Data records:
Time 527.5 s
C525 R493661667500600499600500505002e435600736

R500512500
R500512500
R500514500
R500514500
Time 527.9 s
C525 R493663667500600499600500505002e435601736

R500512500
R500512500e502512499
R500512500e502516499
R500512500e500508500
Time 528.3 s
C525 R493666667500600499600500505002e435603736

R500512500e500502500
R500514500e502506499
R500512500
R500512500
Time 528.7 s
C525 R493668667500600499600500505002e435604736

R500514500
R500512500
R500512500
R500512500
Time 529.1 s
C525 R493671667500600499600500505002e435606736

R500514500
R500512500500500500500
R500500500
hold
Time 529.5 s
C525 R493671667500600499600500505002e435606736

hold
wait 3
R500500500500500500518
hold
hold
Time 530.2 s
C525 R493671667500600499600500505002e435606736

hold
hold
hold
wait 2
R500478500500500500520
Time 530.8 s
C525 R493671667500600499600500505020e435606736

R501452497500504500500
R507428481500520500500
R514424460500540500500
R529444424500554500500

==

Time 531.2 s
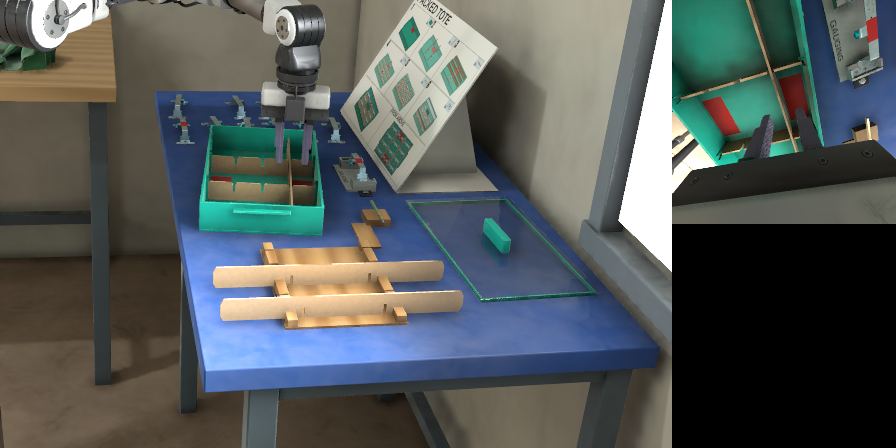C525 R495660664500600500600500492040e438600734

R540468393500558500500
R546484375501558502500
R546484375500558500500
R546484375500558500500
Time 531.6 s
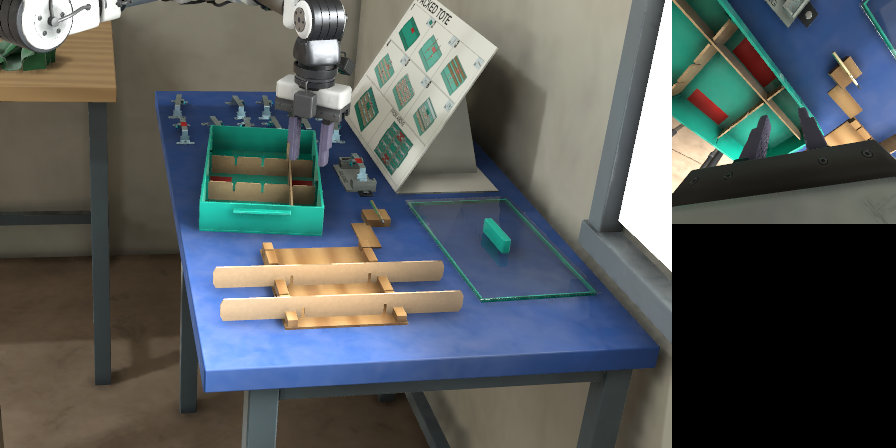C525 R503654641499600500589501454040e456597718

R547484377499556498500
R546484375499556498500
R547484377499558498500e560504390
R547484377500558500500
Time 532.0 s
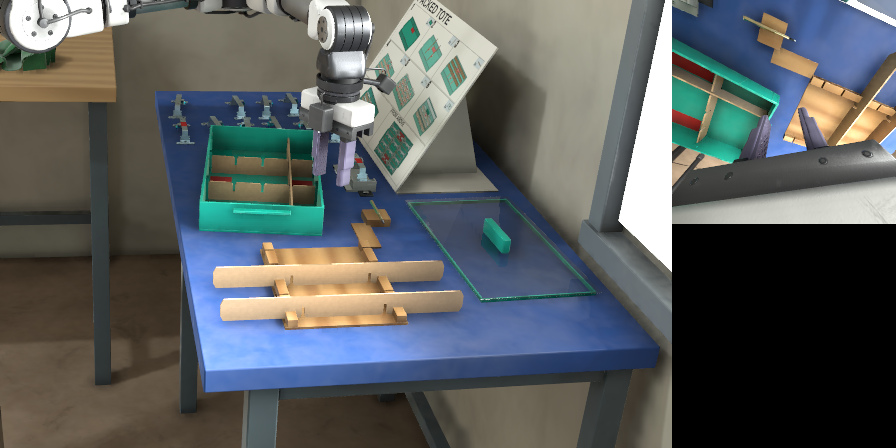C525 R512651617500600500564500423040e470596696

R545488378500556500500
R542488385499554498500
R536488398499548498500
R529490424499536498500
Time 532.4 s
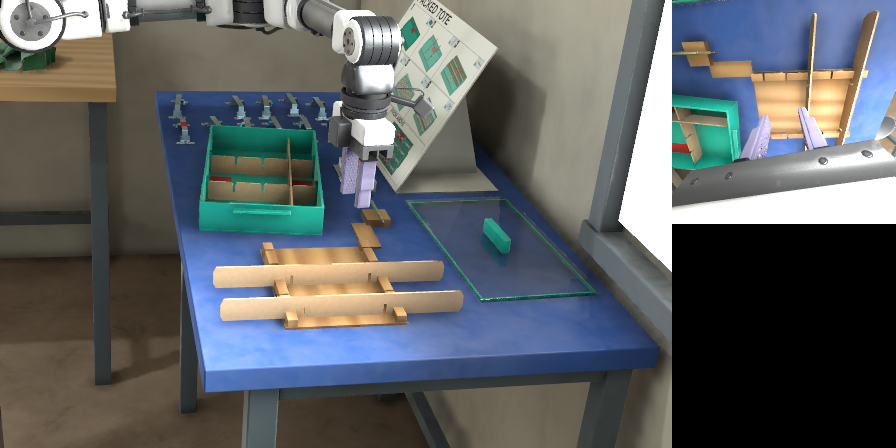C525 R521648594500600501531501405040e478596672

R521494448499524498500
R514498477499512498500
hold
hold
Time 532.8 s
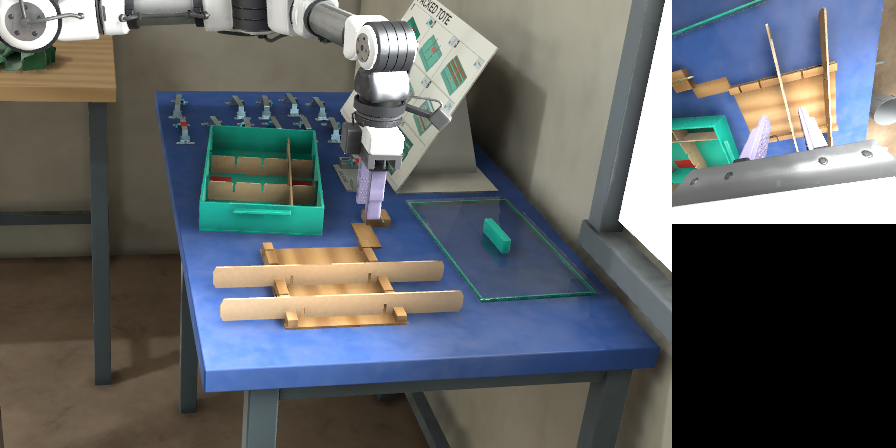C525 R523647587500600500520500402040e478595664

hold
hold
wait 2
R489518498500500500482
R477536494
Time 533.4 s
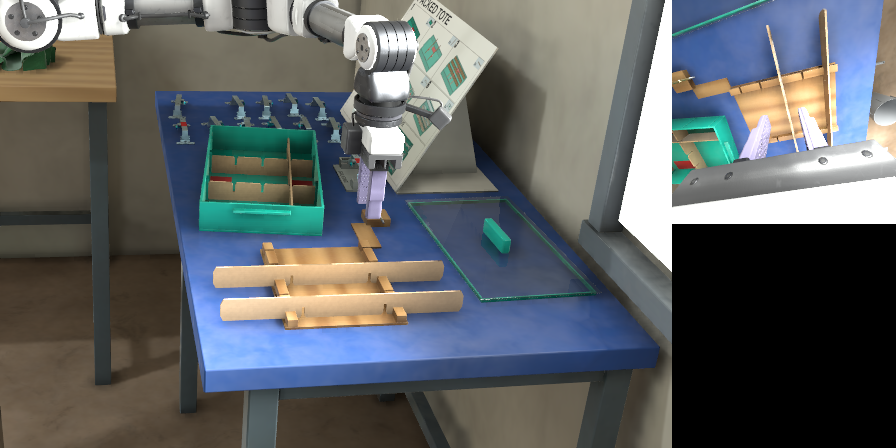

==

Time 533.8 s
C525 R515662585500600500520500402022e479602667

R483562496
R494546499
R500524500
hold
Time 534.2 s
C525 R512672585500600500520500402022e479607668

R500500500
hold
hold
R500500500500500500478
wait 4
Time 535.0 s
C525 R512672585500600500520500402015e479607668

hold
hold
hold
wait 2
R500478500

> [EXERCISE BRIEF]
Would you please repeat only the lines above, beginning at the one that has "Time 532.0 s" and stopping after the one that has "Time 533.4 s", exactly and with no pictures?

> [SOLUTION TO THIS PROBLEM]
Time 532.0 s
C525 R512651617500600500564500423040e470596696

R545488378500556500500
R542488385499554498500
R536488398499548498500
R529490424499536498500
Time 532.4 s
C525 R521648594500600501531501405040e478596672

R521494448499524498500
R514498477499512498500
hold
hold
Time 532.8 s
C525 R523647587500600500520500402040e478595664

hold
hold
wait 2
R489518498500500500482
R477536494
Time 533.4 s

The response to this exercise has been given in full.